Great rundown of the movie! Thanks for the fun read.
As a McGuffin, I think the tape was a bit of a weak point. Whatever info is on it, it can’t be the only copy of that info in the world. Through my first watch of the movie I assumed they wanted the tape back so that the secret info on it didn’t get out… but in the end it turns out that the president is on his way to make the contents of the tape available to his opposite number(s) anyway. The switch-up is a funny bit, but it’s more of a poke in the ribs than a punch to the face. On the other hand, maybe that’s exactly what’s needed.
It’s not like the movie isn’t a great one, though–endlessly rewatchable.
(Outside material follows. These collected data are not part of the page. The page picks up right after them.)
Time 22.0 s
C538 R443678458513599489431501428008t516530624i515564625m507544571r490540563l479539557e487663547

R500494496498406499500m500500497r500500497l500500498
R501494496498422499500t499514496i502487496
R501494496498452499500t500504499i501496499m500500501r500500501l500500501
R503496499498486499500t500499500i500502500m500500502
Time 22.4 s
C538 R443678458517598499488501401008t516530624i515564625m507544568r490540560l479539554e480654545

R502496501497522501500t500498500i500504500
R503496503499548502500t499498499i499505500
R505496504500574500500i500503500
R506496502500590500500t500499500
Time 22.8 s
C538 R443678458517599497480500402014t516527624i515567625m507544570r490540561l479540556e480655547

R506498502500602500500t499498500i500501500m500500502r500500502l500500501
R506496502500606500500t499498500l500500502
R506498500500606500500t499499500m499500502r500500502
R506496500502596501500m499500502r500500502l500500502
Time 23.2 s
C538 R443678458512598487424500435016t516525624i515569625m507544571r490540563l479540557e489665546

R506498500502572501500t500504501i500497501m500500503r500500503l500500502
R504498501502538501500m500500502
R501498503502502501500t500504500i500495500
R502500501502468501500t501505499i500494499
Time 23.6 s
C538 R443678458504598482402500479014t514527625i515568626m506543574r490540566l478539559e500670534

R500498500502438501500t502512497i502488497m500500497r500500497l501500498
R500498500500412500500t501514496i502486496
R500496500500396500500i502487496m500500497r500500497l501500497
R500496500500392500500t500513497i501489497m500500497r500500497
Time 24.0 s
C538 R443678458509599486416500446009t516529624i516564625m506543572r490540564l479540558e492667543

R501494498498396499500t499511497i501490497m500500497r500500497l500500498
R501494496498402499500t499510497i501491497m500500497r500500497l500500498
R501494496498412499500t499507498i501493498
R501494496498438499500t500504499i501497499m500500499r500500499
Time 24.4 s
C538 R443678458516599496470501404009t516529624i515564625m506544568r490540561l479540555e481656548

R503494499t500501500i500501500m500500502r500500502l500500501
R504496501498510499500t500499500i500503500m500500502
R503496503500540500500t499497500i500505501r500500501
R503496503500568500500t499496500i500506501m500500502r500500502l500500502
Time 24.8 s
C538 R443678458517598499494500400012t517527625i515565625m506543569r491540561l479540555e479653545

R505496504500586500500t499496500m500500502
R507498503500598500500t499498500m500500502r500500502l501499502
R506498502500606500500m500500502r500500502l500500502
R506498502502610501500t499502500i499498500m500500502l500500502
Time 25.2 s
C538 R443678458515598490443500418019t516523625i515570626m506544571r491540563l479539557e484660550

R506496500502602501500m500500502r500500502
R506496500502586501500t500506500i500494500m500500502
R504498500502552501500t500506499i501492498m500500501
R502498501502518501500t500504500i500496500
James, my own head-canon is that playing “Bandstand Boogie” actually saved the world. Everyone at Hartford started dancing, because what a great tune! And so there was peace once again. (Until the earthquake struck Los Angeles.)
Stealing that for my next rewatch.
A few years ago, my wife and I were driving through Baltimore, to drop someone off in the crappy part of town (which would probably describe most of it). Late at night. There was no power *at all* in the section we were driving through – just pure darkness – and we couldn’t quite figure out how to get back to the highway, but I saw a cop parked on the roadside, so I pulled alongside to ask him. The cop very gravely says to me, “Go that way. DO NOT STOP FOR ANY REASON, not even stop signs, let no one approach you.” All I kept thinking was, “I’m driving through Escape From New York…” – it was that dead and creepy.
I love the soundtrack especially during the whole bridge sequence. Most action movies would have a bombastic feel during that, but it’s still relatively understated and downbeat even when Snake is kicking the Duke’s ass. I don’t know it just works. And the Duke’s car with the chandeliers on the hood is one of my all-time favorite movie cars.